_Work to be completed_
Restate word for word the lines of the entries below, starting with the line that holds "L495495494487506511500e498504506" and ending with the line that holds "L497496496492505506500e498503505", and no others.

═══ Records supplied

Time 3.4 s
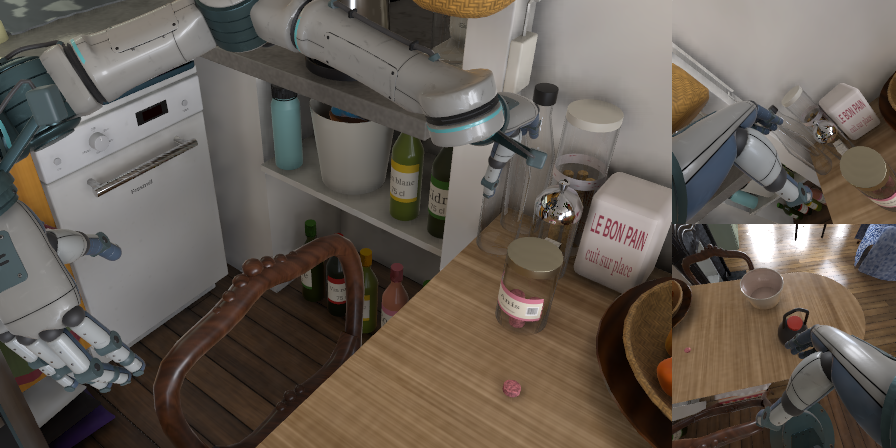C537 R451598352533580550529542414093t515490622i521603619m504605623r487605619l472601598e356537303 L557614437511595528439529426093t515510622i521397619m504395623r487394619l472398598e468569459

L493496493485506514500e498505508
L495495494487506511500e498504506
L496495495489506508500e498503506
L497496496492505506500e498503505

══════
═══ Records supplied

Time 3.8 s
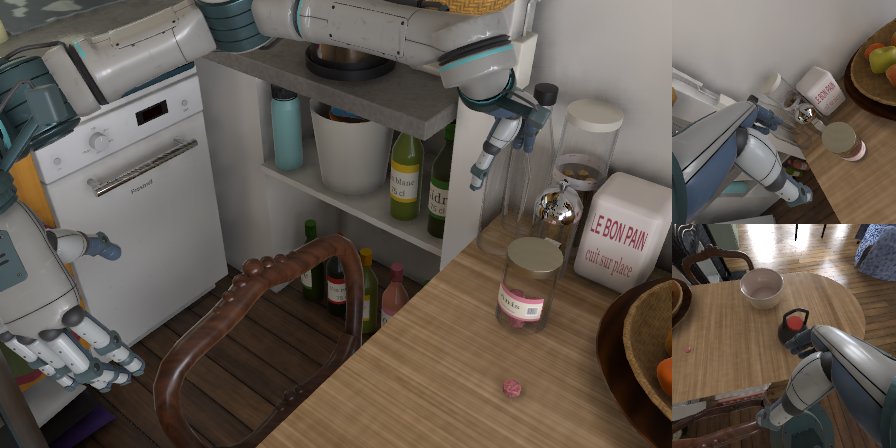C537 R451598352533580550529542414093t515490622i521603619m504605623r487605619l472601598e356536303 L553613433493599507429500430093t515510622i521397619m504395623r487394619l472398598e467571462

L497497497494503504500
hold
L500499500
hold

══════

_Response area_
L495495494487506511500e498504506
L496495495489506508500e498503506
L497496496492505506500e498503505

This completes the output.